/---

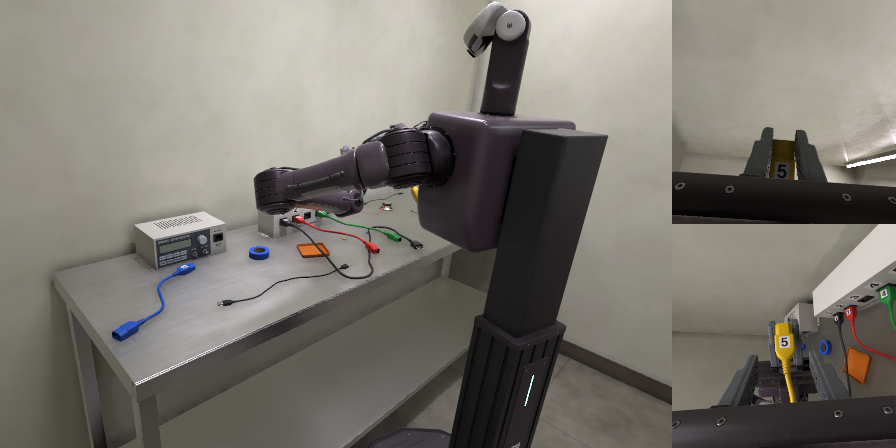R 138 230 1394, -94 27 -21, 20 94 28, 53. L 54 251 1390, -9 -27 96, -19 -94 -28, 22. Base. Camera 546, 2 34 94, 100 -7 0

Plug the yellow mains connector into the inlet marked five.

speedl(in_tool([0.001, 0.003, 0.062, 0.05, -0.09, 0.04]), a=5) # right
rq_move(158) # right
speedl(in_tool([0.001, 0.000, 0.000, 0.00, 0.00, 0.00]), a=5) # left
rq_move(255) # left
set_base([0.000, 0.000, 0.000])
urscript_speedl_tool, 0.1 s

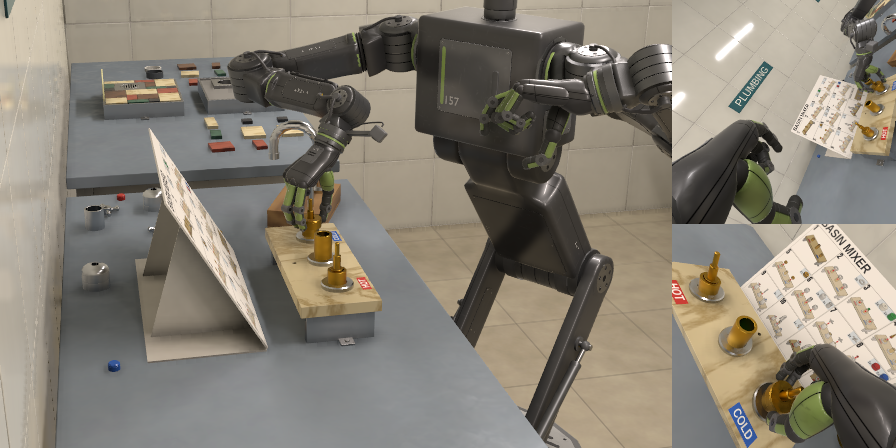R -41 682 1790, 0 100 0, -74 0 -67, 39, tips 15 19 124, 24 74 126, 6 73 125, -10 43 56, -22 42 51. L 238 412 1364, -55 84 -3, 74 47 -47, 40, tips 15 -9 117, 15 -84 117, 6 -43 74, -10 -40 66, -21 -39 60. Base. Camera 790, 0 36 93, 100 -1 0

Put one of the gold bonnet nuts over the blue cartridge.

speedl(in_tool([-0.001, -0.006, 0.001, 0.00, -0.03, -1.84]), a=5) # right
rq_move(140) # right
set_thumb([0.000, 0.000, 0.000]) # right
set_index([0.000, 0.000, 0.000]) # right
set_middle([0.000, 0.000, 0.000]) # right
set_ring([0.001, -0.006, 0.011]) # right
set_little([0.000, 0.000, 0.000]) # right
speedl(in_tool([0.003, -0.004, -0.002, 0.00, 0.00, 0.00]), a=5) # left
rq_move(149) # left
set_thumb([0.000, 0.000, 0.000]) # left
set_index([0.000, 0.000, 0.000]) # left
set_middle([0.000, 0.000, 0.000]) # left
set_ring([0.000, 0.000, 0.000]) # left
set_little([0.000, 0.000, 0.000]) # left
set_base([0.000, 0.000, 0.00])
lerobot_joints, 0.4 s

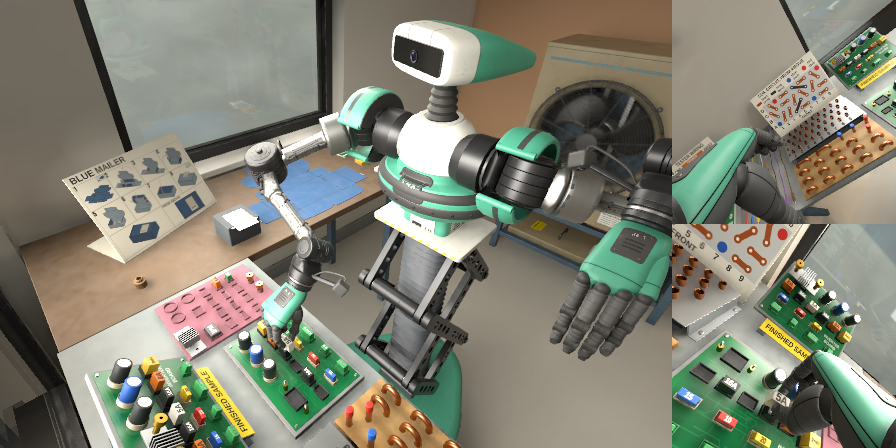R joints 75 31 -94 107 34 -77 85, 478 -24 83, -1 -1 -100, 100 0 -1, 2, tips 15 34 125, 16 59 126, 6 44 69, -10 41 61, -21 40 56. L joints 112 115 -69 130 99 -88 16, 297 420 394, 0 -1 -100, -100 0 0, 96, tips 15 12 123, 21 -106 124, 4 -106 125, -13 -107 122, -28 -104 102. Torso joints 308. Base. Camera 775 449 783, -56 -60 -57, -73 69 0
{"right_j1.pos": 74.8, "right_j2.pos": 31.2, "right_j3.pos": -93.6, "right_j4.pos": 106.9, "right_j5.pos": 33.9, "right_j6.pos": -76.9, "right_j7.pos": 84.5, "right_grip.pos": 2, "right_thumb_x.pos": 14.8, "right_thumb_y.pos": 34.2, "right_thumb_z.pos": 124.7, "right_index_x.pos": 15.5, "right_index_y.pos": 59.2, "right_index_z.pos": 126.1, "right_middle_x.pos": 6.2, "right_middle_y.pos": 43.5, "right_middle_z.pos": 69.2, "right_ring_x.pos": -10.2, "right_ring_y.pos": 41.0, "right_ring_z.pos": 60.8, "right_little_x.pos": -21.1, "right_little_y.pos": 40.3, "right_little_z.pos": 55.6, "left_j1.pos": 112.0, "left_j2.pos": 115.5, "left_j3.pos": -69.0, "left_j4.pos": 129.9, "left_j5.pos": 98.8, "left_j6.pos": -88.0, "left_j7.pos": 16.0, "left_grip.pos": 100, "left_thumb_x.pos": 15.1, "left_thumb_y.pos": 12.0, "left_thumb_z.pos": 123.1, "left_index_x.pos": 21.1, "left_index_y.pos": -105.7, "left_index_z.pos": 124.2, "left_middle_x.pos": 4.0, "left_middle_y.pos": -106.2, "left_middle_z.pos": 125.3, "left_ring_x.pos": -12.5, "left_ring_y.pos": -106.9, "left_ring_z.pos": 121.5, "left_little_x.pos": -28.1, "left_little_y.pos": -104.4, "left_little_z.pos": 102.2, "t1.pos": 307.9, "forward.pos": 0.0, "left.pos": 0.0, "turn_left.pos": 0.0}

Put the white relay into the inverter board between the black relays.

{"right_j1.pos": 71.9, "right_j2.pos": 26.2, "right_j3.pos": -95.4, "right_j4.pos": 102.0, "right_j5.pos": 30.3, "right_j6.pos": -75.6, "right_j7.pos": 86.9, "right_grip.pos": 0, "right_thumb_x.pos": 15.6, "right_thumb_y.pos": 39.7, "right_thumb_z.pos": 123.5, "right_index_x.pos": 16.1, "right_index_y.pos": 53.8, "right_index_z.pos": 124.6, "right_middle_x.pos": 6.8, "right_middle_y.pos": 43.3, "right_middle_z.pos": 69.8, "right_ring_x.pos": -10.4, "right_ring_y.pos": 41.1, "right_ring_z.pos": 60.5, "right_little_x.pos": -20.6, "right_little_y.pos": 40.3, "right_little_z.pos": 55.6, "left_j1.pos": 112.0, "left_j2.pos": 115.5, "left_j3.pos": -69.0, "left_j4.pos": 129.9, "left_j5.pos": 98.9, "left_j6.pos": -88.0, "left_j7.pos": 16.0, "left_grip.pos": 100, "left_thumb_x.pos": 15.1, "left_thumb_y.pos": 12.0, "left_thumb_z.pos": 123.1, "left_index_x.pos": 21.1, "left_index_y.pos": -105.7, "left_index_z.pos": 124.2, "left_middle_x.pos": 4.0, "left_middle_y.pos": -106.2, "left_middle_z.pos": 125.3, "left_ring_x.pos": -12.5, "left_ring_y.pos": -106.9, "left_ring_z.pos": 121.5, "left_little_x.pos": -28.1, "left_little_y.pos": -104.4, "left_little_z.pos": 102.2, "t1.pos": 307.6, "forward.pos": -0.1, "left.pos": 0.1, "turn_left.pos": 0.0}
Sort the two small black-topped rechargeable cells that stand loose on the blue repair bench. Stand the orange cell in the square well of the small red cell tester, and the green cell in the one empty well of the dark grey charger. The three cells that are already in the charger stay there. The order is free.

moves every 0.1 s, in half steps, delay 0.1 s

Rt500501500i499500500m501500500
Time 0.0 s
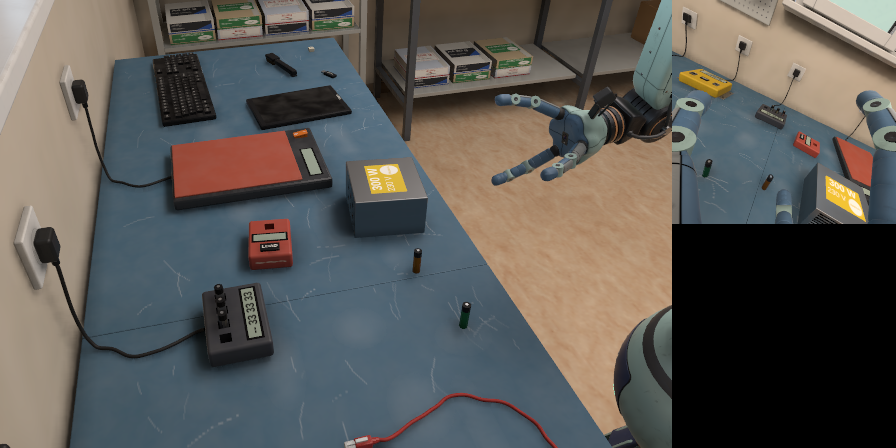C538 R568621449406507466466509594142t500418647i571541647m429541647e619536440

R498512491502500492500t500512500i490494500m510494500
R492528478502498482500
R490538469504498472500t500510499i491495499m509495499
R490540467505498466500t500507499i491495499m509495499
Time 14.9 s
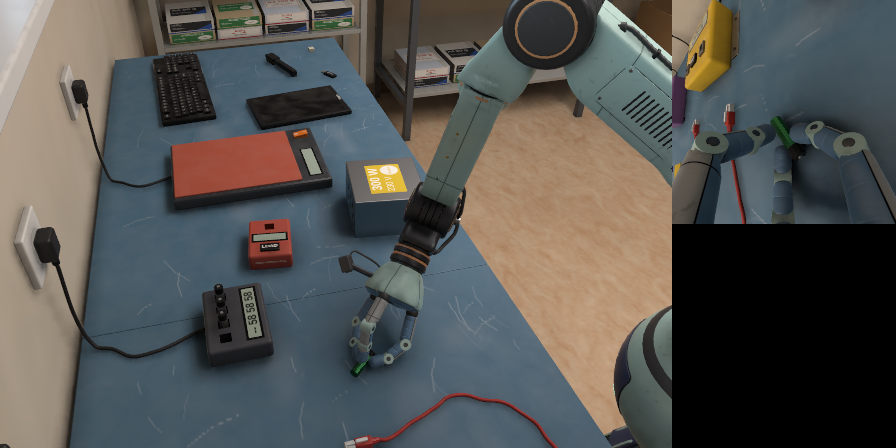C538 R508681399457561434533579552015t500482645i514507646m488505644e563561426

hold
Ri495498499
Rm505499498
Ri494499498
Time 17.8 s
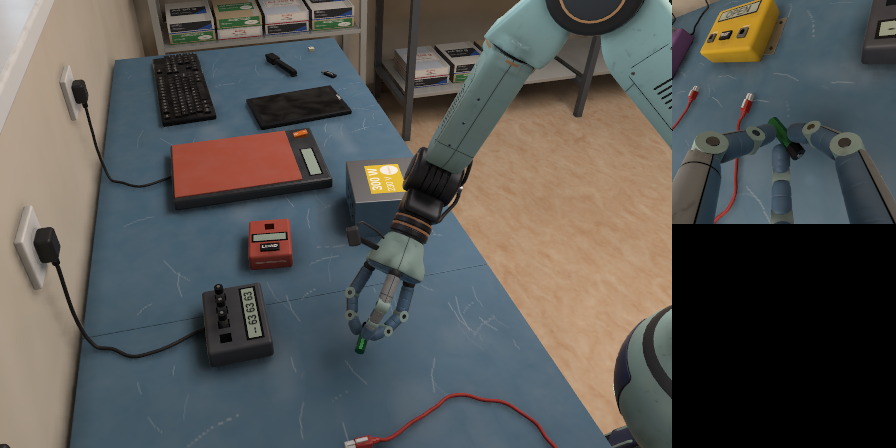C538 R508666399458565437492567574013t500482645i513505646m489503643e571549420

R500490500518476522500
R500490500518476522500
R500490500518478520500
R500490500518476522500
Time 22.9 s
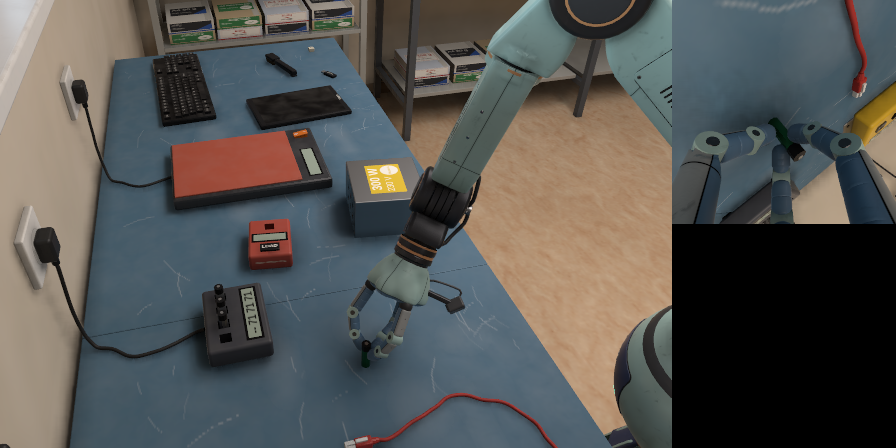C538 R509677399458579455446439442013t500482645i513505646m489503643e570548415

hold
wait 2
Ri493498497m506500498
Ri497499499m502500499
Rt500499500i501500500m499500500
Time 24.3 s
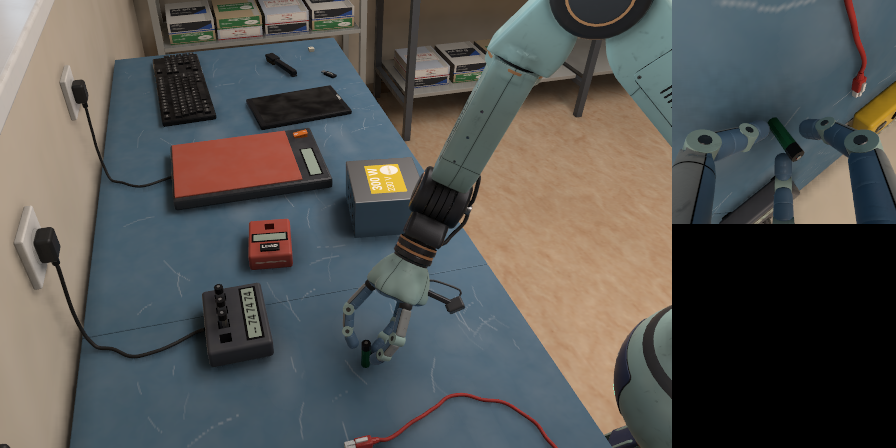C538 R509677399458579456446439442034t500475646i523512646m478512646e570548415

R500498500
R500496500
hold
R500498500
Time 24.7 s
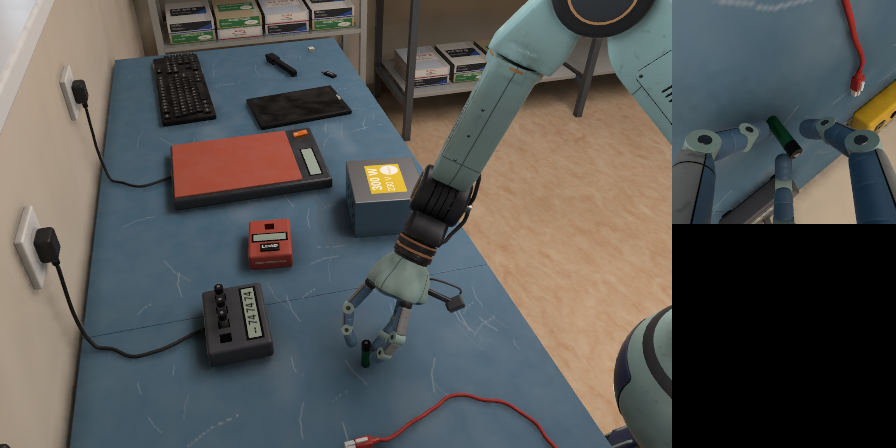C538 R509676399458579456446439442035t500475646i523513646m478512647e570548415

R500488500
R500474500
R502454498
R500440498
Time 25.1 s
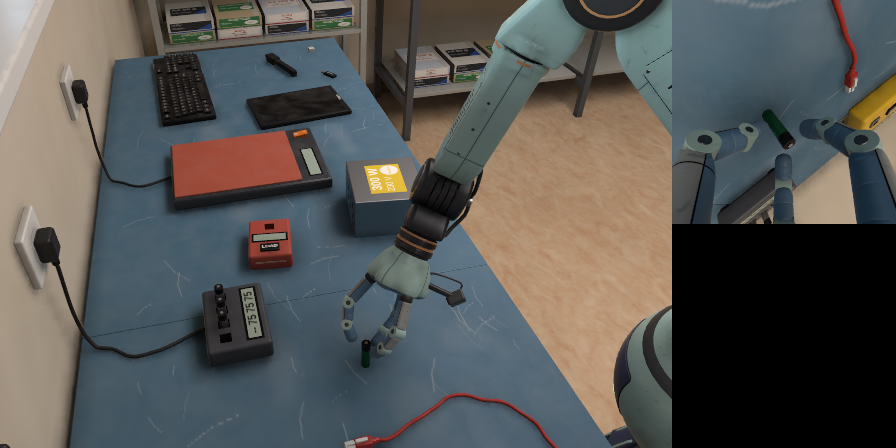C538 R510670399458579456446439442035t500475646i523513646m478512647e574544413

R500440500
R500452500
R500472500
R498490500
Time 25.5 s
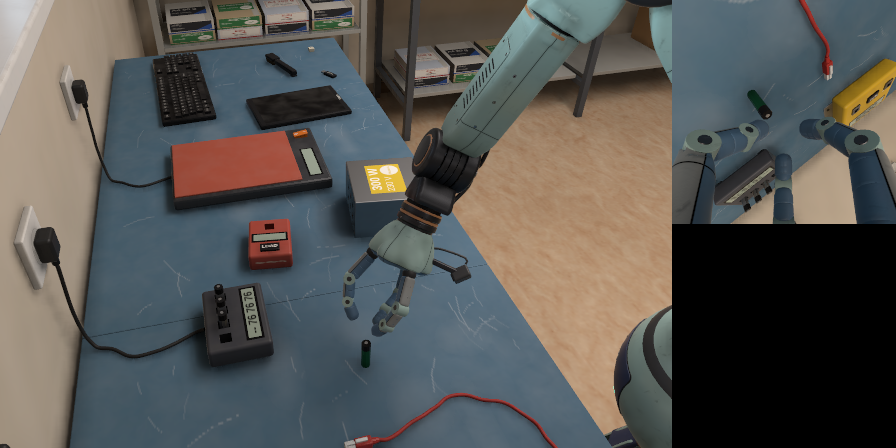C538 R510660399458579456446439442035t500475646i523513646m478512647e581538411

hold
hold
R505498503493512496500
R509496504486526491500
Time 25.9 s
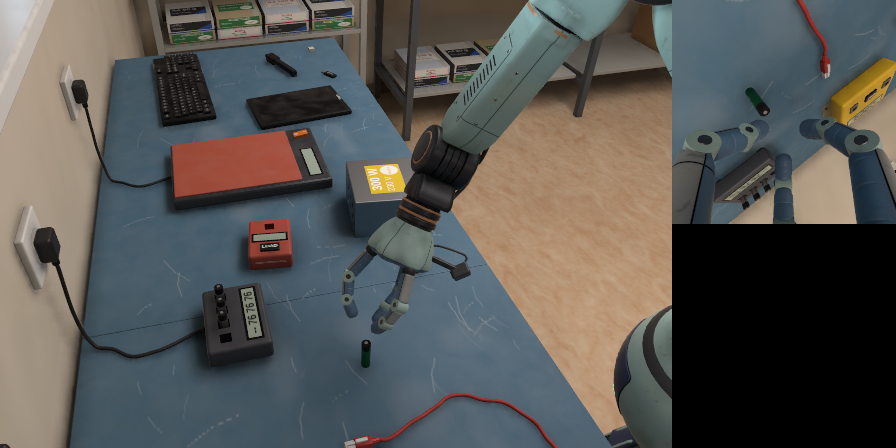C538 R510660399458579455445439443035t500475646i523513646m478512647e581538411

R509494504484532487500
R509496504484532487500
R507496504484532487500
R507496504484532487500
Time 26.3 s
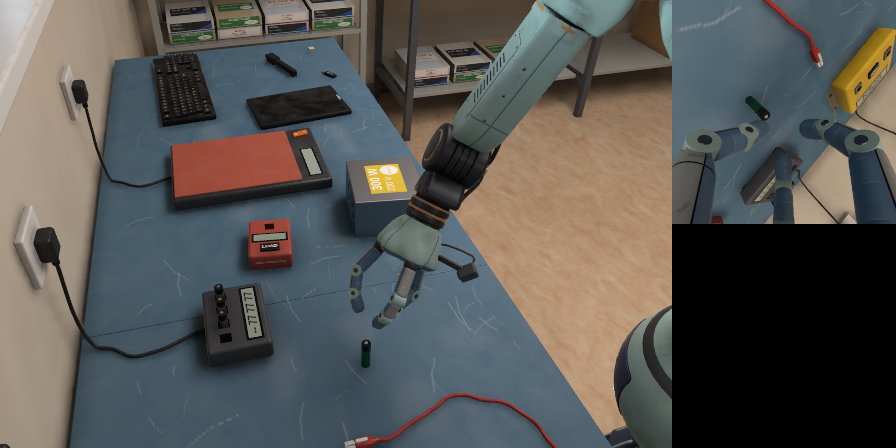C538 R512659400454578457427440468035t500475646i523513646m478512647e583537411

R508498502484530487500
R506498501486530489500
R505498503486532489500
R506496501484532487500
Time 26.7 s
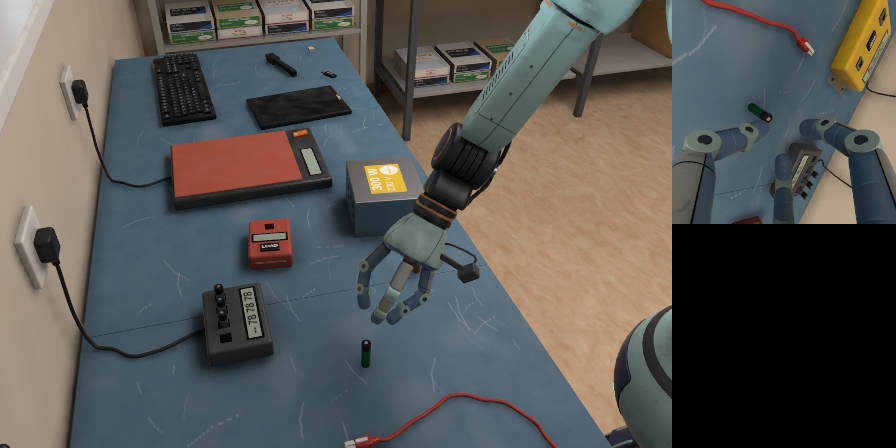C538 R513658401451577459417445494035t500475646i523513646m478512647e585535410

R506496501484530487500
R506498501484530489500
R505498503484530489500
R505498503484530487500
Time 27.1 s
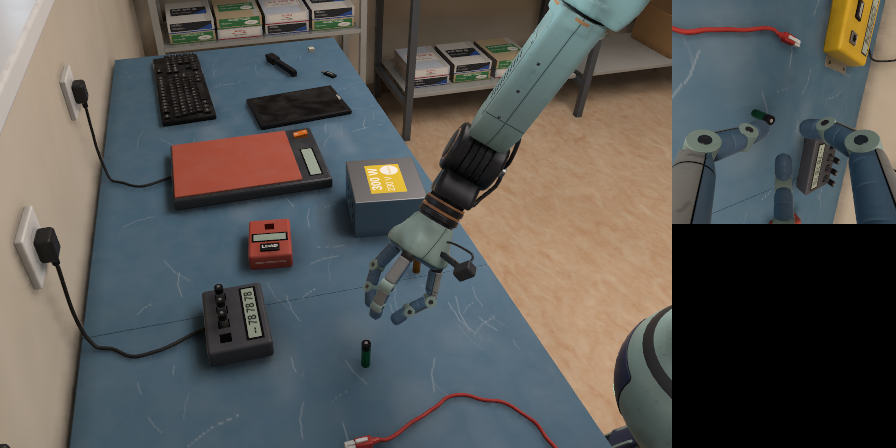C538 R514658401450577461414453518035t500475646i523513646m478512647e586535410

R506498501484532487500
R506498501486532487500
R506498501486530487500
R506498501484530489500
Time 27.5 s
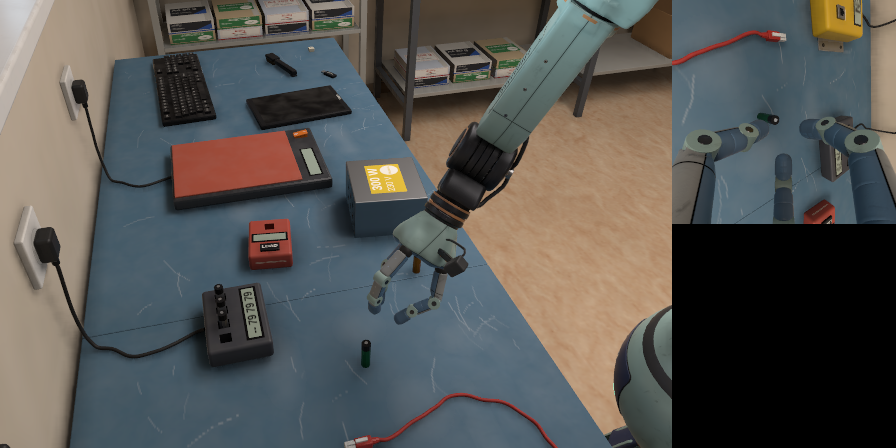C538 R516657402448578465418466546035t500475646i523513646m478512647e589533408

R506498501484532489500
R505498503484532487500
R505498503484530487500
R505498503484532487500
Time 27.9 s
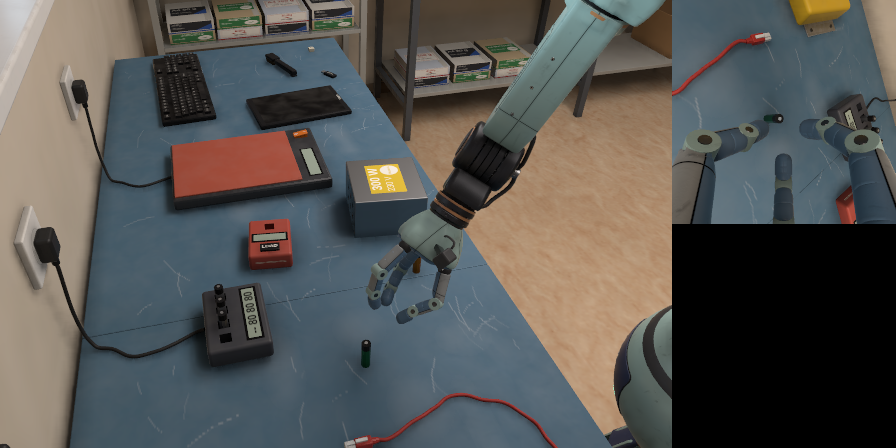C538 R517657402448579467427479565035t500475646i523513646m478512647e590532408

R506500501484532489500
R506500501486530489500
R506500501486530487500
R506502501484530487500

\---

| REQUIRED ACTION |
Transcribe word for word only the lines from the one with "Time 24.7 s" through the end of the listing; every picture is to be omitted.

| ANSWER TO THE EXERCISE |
Time 24.7 s
C538 R509676399458579456446439442035t500475646i523513646m478512647e570548415

R500488500
R500474500
R502454498
R500440498
Time 25.1 s
C538 R510670399458579456446439442035t500475646i523513646m478512647e574544413

R500440500
R500452500
R500472500
R498490500
Time 25.5 s
C538 R510660399458579456446439442035t500475646i523513646m478512647e581538411

hold
hold
R505498503493512496500
R509496504486526491500
Time 25.9 s
C538 R510660399458579455445439443035t500475646i523513646m478512647e581538411

R509494504484532487500
R509496504484532487500
R507496504484532487500
R507496504484532487500
Time 26.3 s
C538 R512659400454578457427440468035t500475646i523513646m478512647e583537411

R508498502484530487500
R506498501486530489500
R505498503486532489500
R506496501484532487500
Time 26.7 s
C538 R513658401451577459417445494035t500475646i523513646m478512647e585535410

R506496501484530487500
R506498501484530489500
R505498503484530489500
R505498503484530487500
Time 27.1 s
C538 R514658401450577461414453518035t500475646i523513646m478512647e586535410

R506498501484532487500
R506498501486532487500
R506498501486530487500
R506498501484530489500
Time 27.5 s
C538 R516657402448578465418466546035t500475646i523513646m478512647e589533408

R506498501484532489500
R505498503484532487500
R505498503484530487500
R505498503484532487500
Time 27.9 s
C538 R517657402448579467427479565035t500475646i523513646m478512647e590532408

R506500501484532489500
R506500501486530489500
R506500501486530487500
R506502501484530487500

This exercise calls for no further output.